Dalam hal ini, para parpol, meskipun dalam platformnya menyebut masalah
perempuan, ternyata ketika itu mereka belum memiliki kesepahaman yang komprehensif
mengenai masalah perempuan. Belum ada tindakan konkret dari parpol hingga saat ini
dalam merespon masalah kekerasan terhadap perempuan misalnya. Apakah akar
masalahnya?

***
Belum adanya kesetaraan gender, sesungguhnya bukan hanya terjadi di wilayah
politik, tetapi juga di wilayah ekonomi, pendidikan, hukum, dan sosial. Hingga kini,
tingkat pendidikan, kesejahteraan ekonomi, melek politik dan sebagainya bagi
perempuan, belum banyak mengalami perubahan berarti, masih cukup tertinggal jauh dari
laki-laki. Untuk mengatasi persoalan ini diperlukan banyak hal.
Perlu dicatat bahwa masalah perjuangan dan perolehan quota 30 persen,
sebenarnya hanyalah salah satu langkah saja dalam upaya memperjuangkan keadilan dan
kesetaraan gender. Upaya untuk meningkatkan kualitas sumber daya perempuan
merupakan sebuah faktor yang sangat penting untuk diperhatikan secara serius.
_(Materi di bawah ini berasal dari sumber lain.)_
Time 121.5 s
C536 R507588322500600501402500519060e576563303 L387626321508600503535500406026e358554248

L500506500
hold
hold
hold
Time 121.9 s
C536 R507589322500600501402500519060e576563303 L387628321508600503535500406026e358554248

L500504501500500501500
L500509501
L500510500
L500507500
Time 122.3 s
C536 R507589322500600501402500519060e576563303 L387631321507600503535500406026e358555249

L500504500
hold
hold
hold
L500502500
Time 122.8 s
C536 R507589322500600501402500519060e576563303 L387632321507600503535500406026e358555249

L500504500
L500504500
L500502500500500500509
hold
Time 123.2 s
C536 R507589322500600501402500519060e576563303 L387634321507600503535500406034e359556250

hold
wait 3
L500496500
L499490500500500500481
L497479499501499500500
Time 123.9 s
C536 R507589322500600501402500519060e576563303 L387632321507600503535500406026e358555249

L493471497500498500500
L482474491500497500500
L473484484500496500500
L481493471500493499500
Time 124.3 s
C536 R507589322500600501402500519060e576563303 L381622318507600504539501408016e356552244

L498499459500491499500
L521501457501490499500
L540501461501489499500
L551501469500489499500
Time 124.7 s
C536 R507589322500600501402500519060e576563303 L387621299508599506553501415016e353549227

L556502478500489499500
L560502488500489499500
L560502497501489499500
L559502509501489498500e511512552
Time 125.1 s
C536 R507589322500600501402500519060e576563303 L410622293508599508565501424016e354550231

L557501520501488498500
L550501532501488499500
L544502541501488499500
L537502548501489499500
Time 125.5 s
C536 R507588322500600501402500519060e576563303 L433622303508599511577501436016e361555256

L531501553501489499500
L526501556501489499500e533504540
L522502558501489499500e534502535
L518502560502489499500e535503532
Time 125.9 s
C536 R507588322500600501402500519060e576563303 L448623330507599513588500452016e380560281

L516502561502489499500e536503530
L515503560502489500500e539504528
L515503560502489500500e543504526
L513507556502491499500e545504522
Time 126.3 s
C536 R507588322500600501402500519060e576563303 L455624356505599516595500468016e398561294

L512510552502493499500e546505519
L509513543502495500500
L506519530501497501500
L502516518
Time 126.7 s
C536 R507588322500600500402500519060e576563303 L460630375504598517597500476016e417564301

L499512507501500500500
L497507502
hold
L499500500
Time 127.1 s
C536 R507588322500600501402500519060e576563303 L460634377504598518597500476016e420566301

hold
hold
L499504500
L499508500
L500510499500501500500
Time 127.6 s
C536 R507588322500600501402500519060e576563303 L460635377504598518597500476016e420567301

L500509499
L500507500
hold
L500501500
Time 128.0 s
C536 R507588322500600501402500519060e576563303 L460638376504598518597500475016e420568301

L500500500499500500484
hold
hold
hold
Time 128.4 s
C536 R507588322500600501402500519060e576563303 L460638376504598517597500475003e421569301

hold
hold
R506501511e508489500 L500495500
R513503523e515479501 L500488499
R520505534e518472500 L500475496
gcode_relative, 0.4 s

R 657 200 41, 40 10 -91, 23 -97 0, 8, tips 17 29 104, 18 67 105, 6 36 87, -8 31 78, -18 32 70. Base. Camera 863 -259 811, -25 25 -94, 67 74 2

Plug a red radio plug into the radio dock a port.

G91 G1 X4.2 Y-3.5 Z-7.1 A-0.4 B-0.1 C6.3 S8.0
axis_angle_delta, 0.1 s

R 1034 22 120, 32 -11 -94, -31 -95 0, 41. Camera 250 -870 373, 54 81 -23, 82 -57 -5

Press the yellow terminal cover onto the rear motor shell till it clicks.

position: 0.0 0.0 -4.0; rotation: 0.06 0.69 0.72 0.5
Jika
tidak, maka pemberian quota 30 persen hanya akan menjadi retorika, dan tidak tertutup
kemungkinan persoalan posisi politik perempuan yang dimunculkan oleh proses ini tidak
lebih hanya sebagai kepanjangan tangan dari periode sebelum quota diterapkan.
Untuk itu, perempuan harus menunjukkan tingkat kemampuan di setiap wilayah
kehidupan. Pemberian peluang yang sangat luas bagi perempuan untuk menempatkan
posisi-posisi penting dan strategis dalam lembaga-lembaga politik terutama pada tingkat
parlemen, misalnya, baru hanya merupakan persoalan berikut setelah persoalan-persoalan
lain seperti di bidang pendidikan yang mesti ditingkatkan di kalangan perempuan. Ini
tentu kendalanya terletak pada faktor budaya patriakal yang umumnya dianut bangsa ini.
Dalam arti, pendidikan melek politik bagi perempuan kemudian diikuti
pendidikan di bidang-bidang lain merupakan sesuatu yang sangat mutlak untuk
meningkatkan SDM perempuan, sehingga kaum perempuan sendiri lebih mampu
menyelesaikan problem-problem yang dihadapinya sesuai dengan potensinya. Dengan
demikian, perubahan yang diinginkan perempuan dapat saja terwujud, bukan saja di
dunia politik, tetapi juga di bidang-bidang lain.